As proof of the dopamine released into the brain by the temptation of variable reward, Treats cites this Robert Sapolsky talk which says “it’s not about happiness, it’s about the pursuit of happiness.”

Treats Variable Rewards

Example of how the Treats SDK works in other apps
Example of how the Treats SDK works in other apps

For example, an on-demand car service could offer $5 discounts for referrals, but also enter users into a contest to win a year’s worth of free rides. Or a shopping app could tease a $250 store credit you could win by buying things. In exchange for managing the referral system, Clinkle/Treats gets a fee equal to 30 percent of whatever its clients pay out in rewards.

If Treats can escape the shadow cast over its parent company, it will still have to compete with similar referral rewards providers like ReferralCandy, ReferralSaasquatch, VouchFor and others.
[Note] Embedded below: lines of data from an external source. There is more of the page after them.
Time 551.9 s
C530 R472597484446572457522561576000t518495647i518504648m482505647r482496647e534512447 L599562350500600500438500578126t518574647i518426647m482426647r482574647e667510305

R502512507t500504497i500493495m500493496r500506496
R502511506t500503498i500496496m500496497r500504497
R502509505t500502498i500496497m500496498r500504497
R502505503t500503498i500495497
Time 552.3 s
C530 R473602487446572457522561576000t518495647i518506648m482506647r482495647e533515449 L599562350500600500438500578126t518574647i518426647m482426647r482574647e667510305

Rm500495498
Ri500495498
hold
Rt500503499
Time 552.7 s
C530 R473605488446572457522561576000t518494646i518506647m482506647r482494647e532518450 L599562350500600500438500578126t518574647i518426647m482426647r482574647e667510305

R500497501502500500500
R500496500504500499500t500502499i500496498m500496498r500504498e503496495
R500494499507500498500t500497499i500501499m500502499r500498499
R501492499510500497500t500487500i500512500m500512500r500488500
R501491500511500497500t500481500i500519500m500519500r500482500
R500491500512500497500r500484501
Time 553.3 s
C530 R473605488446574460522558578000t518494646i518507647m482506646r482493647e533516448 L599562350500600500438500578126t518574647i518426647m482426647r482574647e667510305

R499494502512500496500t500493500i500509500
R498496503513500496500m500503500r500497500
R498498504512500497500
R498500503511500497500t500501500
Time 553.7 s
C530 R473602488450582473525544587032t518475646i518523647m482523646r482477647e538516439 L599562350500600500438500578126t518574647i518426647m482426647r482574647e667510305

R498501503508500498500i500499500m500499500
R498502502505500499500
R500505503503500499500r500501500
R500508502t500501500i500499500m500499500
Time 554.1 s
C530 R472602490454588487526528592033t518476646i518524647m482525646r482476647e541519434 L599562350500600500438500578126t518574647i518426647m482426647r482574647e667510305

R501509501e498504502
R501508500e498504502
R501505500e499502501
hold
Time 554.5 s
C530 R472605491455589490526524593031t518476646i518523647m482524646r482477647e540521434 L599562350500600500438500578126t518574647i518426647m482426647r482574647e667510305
Duplan might have trouble signing clients, though, as he’s known for failing to build a successful product with the $30 million Clinkle raised over the last four years. Even in a scene that supposedly embraces failure, Clinkle’s brand has become the butt of more jokes than any startup since Color. Duplan will need an exceptionally high-performing product to survive.

Clinkle raised an unheard-of $25 million seed round in 2013, but its ultrasound-based competitor to Apple Pay never materialized. Clinkle endured layoffs, had its database hacked, and saw high-profile hires resign.

An early version of Clinkle
An early version of Clinkle

The startup refocused on a debit card where users earned variable rewards for making purchases. But after supposedly fumbling offers to acquire Clinkle, Duplan suddenly fired his CFO and VP of engineering. Seven employees, most of the remaining staff, quit simultaneously soon after.

When questioned about the seven employees voluntarily quitting, Duplan tried to play it off to me as a “planned staff restructuring.” Sources close to the company pegged the CEO as dishonest, prone to outbursts, and quick to break ties with those he disagrees with. The CEO’s bold claims about revolutionizing payments fell short, and Clinkle became a laughingstock of Silicon Valley.

Since the implosion in May, Clinkle has brought on several new engineering contractors, according to LinkedIn. One former employee said Clinkle might be trying to parade this generalizable SDK product around in hopes of a soft-landing acquisition.

Duplan himself seems eager to distance himself from the Clinkle brand, which appears nowhere on the Treats site except for its terms of service. In copy-and-paste emails pitching several other founders on the Treats SDK, Duplan wrote “I’m a fellow founder / ceo (graduated Stanford undergrad 2 years ago, raised $30m)”. But he never names Clinkle.